Still have room in your itinerary?

After uncovering the secrets behind the world’s top platforms, attendees will have a chance to stop by book signings with Simon Squibb (January 11 at 5 PM) and Prajakta Koli (January 12 at 5 PM).

HEADLINES IN BRIEF 📰

  • Thanks in part to the launch and rapid growth of Cristiano Ronaldo’s YouTube channel, soccer creators across the globe are raking in millions of subscribers. (Tubefilter)

  • RHEI Data Pro is a new monetization platform that pays creators who license their videos as training material for generative AI models. (Tubefilter) 

  • After launching original podcasts helmed by creators, Alex Cooper’s Unwell Network is moving into acquisitions by picking up a pair of true crime shows. (The Hollywood Reporter)

  • Veteran Minecraft creator DanTDM is the host of a new Classic FM show that will dive into the world of video game music. (Classic FM)

TEEING OFF

The number of PGA Tour events for creators will go from one to three in 2025

Mark your calendars: A new stop on the PGA Tour is getting thrice as big in the coming year. After putting on the first Creator Classic in 2024, North America's leading golf organization is upping the ante with a trio of influencer tournaments over the next 12 months.

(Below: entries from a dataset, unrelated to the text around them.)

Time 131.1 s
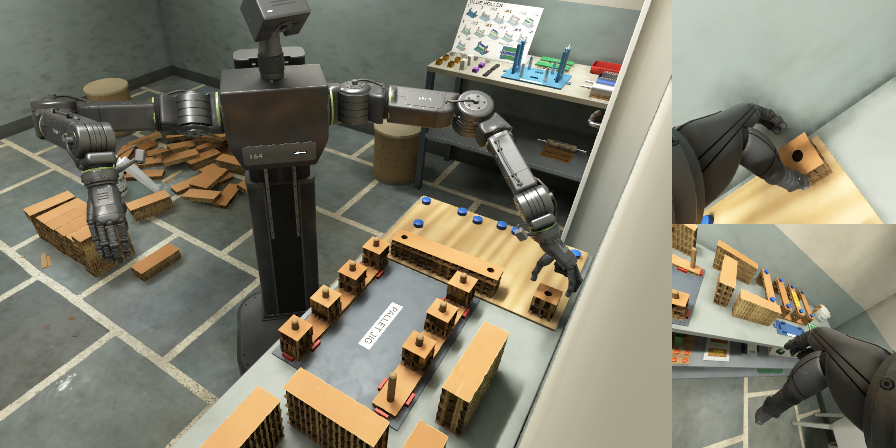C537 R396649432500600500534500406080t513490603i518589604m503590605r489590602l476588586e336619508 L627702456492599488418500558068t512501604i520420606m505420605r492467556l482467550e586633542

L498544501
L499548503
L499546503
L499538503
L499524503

With Creator Classics set to tee off in Philadelphia, Atlanta, and Jacksonville, the PGA Tour is poised to ride a wave that has made golf one of the more popular sports on social media. The trio of events will boast powerful distributors, including Peacock, YouTube, and ESPN+.

The context: Golf creators like Bob Does Sports and Luke Kwon (the winner of the 2024 Creator Classic) have become the new faces of the sport, injecting youth and energy into a pastime that could use a little rejuvenation. Links man Grant Horvat showed how far golf creators have come when he collaborated with Tiger Woods in a YouTube video that got more than one million views in its first day of activity.

At major events on the PGA calendar — the Tour Championship, the Players Championship, and the Truist Championship — those YouTube and Instagram stars will get to share the spotlight with golf’s top pros. The first of those Creator Classics, tied to the Players Championship, will tee off in March.

Technical difficulties: The PGA Tour is hoping that a little youth and excitement can help it stave off a challenge from the rising LIV Golf circuit. But can it modernize its product enough to attract that audience?

The creators behind leading golf channel Good Good have their doubts. Co-Founder Garrett Clark told The Guardian that the first iteration of the Creator Classic “missed what made us special” while Creative Producer Max Putnam called for innovations like “Cart Cam” and mic’d-up players. Take note, PGA.

WATCH THIS 📺

Is “ethical family vlog” an oxymoron? Shari Franke thinks so.

The video: Franke has been doing the rounds to support the launch of her memoir The House of My Mother, which details the abuse she and her siblings faced at the hands of their mother — family vlogger Ruby Franke and her business partner Jodi Hildebrant. In an interview with Good Morning America, Shari said “for me, forgiveness would look like not letting that consume every moment of my life.”

The issue: Few family vloggers are as abusive as Ruby Franke, but Shari believes that no parent can ethically feature their child in a social media post. She has campaigned in Utah for laws to protect those exploited minors, but even that would not be enough, she claimed. “The consequences of it, growing up with your whole life online, I don’t think any amount of money would justify that,” she told Rolling Stone.